Despite raking in profits hand over fist, the payday lending industry has hit a significant hurdle in recent years. State governments have begun to strike back. West Virginia ran payday lending out of the state years ago. Pennsylvania essentially killed payday lending with regulations back in 2006 and 2008; New York virtually finished them off in the state in 2003 and 2004 when then-Attorney General Eliot Spitzer kept suing payday lenders into oblivion. North Carolina got rid of payday lending in 2001, and payday lenders largely left Georgia after the government set a maximum APR limit of 60% on loans in 2004. Other states where payday lenders have been almost entirely forced out of town include Connecticut, Maryland, Massachusetts, New Jersey, Vermont and the District of Columbia.

Just last year, Arkansas managed to eradicate payday lending as well. H.C. "Hank" Klein isthe founder of Arkansans Against Abusive Payday Lending in Little Rock and he helped spearhead a campaign to get rid of payday lending in the state. Klein grew to dislike the payday lending industry when he was the chief executive of a credit union.

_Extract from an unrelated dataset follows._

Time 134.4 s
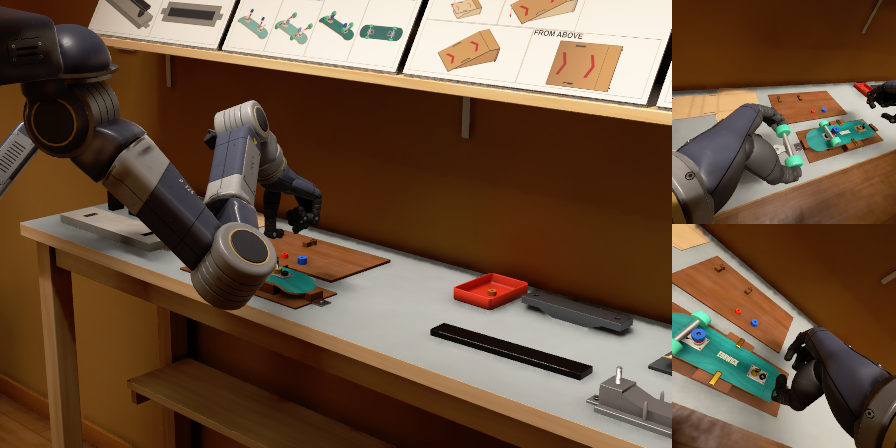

"A lot of the checks that were bounced were payday loan checks," says Klein. "And I just saw too much of that."

The worst case that he can recall was a customer who worked for the Department of Justice and made about $90,000 a year. Nonetheless, this guy "had a lot of toys," says Klein, like boats and fancy cars, and when the man's son lost his job, he took out a $300 loan at a payday lending store and then gave the money to his son.

That should have been a clue right there: You can "afford" a boat and make $90,000 a year, but you don't have $300 in cash on hand to give your adult son? Klein says that the borrower couldn't pay back the $300 within two weeks, and everything snowballed until he was taking out loans from payday centers to pay back other payday lending centers.

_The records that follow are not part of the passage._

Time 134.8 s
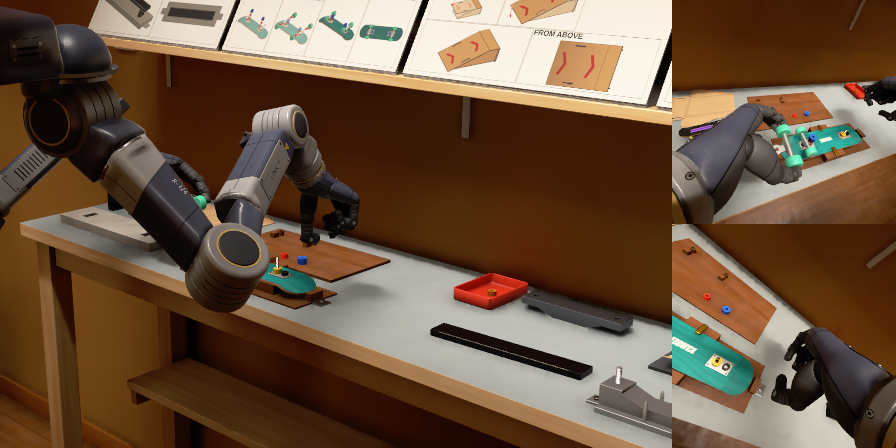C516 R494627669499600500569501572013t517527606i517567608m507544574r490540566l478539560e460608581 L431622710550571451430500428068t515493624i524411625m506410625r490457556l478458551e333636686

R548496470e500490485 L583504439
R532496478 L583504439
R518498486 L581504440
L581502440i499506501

"Three years later, this guy owed 12 payday lenders," says Klein. "Every other Monday, he would take off work and spend the day renewing these loans. It was costing him $3,000 a month."

"Payday loan products are defective from the word go, designed to keep people in debt and financial slavery," says Klein. "They're counting on you not being able to pay back the loan in time, and that you'll have to keep renewing the loan, or paying it back and then taking out another one, over and over and over again."

So it was to Klein's great relief that, in the summer of 2009, the last payday lending store in Arkansas closed after a lengthy fight in the courts. Just three years earlier, there were 275 payday lending stores throughout the state, more than twice the number of McDonald's restaurants.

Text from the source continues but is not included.